Sadly, this is only the most recent attack by a mob of leftist students against a speaker with whom they disagreed. Last month, Stuart Kyle Duncan, a judge on the on the U.S. Court of Appeals for the Fifth Circuit, went to speak at Stanford Law School, one of the country’s best law schools.

“When I arrived, the walls were festooned with posters denouncing me for crimes against women, gays, blacks and trans people’,” Judge Duncan wrote in the Wall Street Journal on May 17. About 100 protestors awaited him, making noise that could be heard 50 yards away. “As I entered the classroom, one protester screamed: ‘We hope your daughters get raped’!” the judge wrote. (Other witnesses corroborated this account.)

The protesters were not there to oppose the subject of Judge Duncan’s talk, which he says was to be on an arcane matter – how circuit courts interact with the Supreme Court. Rather, the judge says, the protesters were there because in his practice, he represents “clients and advanced arguments the protesters hate.”

“For instance,” added the judge, he has defended “Louisiana’s traditional marriage laws.” The protesters were also “especially vexed” that one of the hundreds of judicial decisions the judge has written was U.S. v. Varner.

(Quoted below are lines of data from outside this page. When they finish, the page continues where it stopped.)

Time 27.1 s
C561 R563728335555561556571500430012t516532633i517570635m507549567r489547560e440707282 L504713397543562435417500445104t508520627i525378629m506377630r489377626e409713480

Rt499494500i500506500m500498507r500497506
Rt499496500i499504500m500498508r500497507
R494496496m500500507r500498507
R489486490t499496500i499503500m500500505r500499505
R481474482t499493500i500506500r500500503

In that decision, “a federal prisoner serving a term for attempted receipt of child pornography (and with a previous state conviction for possession of child porn) petitioned our court to order that he be called by feminine pronouns. As my opinion explained, federal courts can’t control what pronouns people use. The Stanford protesters saw it differently: My opinion had ‘denied a transwoman’s existence’.”

The treatment they meted out to the judge was, again, despicable. They did not hit him, as Gaines’s protesters hit her.

>>> Stanford Law School—EXPOSED

But Judge Duncan did have to contend with the added insult (and absurdity) of having a member of Stanford’s staff join the Maoist struggle session against him. Tirien Steinbach, Stanford’s associate dean for diversity, equity and inclusion, had been sitting in the room where Judge Duncan was to speak. She asked the judge if she could speak, and then, rather than defending him, proceeded to pile on.

Judge Duncan’s work, she said, felt “abhorrent” and “literally denies the humanity of people.” Steinbach made it sound as though she was working to “create a space of belonging for all people” and reassured him that he was “absolutely welcome in this space.”

“I didn’t feel welcome—who would?” wrote the Judge in the Wall Street Journal.

Given the circumstances, the judge adjourned his talk and, like Gainer, had to be escorted out. Yes, the President of Stanford and the dean of the Law School did apologize later (better than SFSU has done so far, though their embarrassment happened only hours before this writing). Steinbach has also gone on “administrative leave,” according to Fox News. But the damage has been done.

The growing threat that people who see themselves as something other than their biological sex must be addressed by the pronouns of their choice—or else—is, of course, totalitarian. To remain a free society, there is no choice but to resist this extortion. It is not going to be easy, but the alternative is worse.